Yup. My uncle used to have a big satellite dish. That was how you got satellite in the early days. Whether that would work in Wonderland is a different issue.

Considering the array of the more ordinary smaller dishes attached to the chimney, I’d say that the larger one should also work. Though what it is targeting is at 90 degrees azimuth relative to the smaller dishes.

Well, assuming that Wonderland is in fact in England, and that the small dishes do receive run-of-the-mill sat TV like similar dishes do for us (pointed more or less South), the large one would point at the part of the geostationary orbit that satellites serving East Russia, India, China etc. would be at. And yes, considering that England/Wonderland would be considerably off the main direction of such a satellite’s antenna, you’ld need a *huge* dish to still have proper reception.

*Only* it should be pointing more or less at the horizon, instead of 45-or-so degrees upward …

Instead of East Russia, India, China etc, as what the large dish is being used for receiving, I’d be thinking Europe.

Then the *small* dishes would be pointed to American satellites, and either they’re *too* small to receive much from them, or Wonderland would need to be somewhere in the U.S..

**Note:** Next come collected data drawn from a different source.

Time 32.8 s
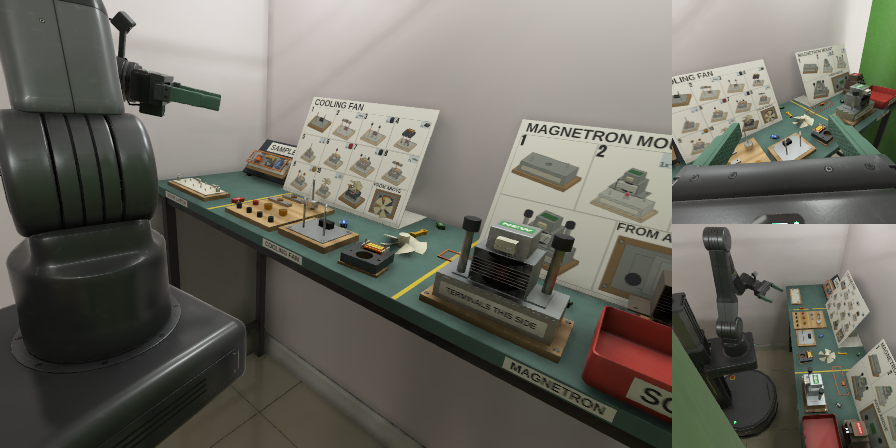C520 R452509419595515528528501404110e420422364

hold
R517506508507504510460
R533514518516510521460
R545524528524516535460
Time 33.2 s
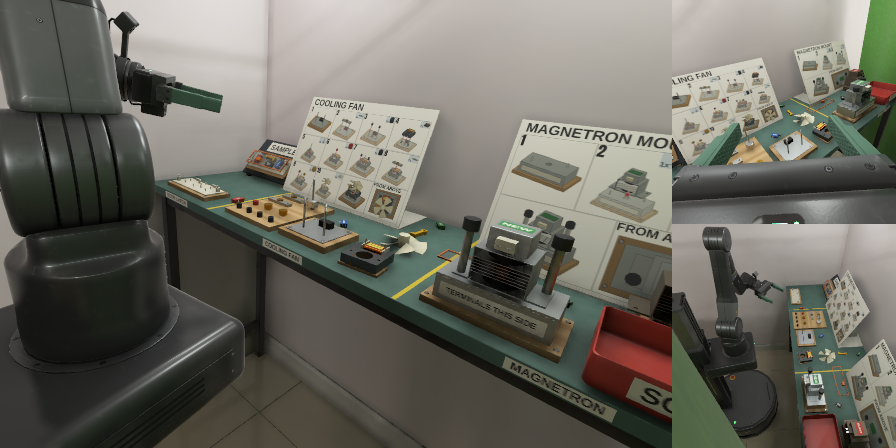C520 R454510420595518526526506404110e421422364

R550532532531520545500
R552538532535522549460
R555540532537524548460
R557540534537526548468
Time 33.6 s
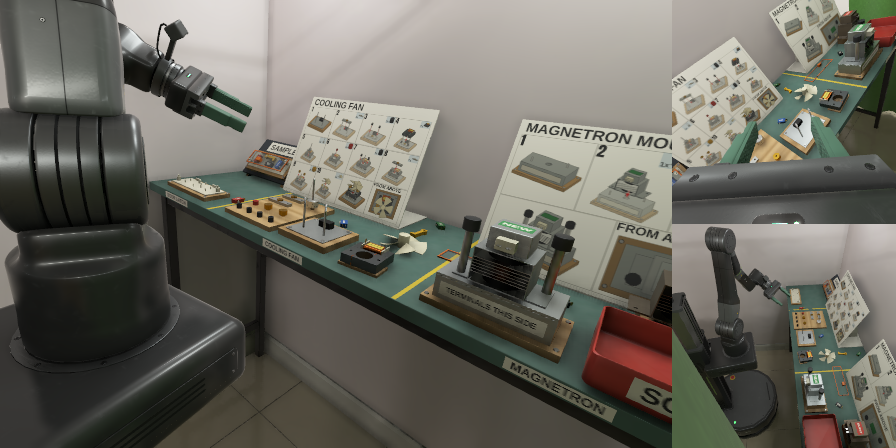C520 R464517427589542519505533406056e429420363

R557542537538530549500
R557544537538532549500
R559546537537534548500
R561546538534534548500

(Or the magic of Wonderland extends all the way to their own TV sats having apparent positions that defy orbital mechanics.)

……. I changed my mind. Those satellite dishes, especially their *elevations*, make more sense for a commercial/professional *communications hub* than on the house of (a) TV enthusiast(s).

*Large* dishes with noteworthy elevation (a little less than 40° for British latitudes) serve for *two-way* communication with satellites in “appropriate” geostationary orbit slots, see SES Astra’s site in Betzdorf (Luxembourg) for comparison:
https://industrie.lu/SES.html

Small dishes with *horizontal* orientation are used for terrestrial point-to-point links, for example by phone network operators:
https://technikforum-backnang.de/images/Nachrichtentechnik/Literatur/telefunken_100/richtfunk-satelliten/195a.jpg

Of course, if Wonderland is supposedly impossible to find from the outside, those point-to-point links would need to be *wholly within* and Wonderland would have to be *a lot larger* than just the couple houses we saw so far …

Oooh, I like this explanation. Wonderland as a much, much more benign magic Pripyat.

I thought pookas in SD were the big rabbity folks… Maybe it’s like a common name for two distinct species? Or, I guess, it’s just the magic radiation. (Either way this cat person is very cute!)

“As an animal, the púca will most commonly appear as a horse, cat, rabbit, raven, fox, wolf, goat, goblin, or dog” – Wikipedia.

As a child I was told Pukka (there are so many different spellings out there) were fae who would attach themselves to a house and bring it luck, both good and bad. Sort of like the house goblins in Harry Potter, I guess, but more autonomous and not by any means a slave. They would manifest as animals or even plants, and you had to be kind to any animals because they might turn out to be a Pukka testing you.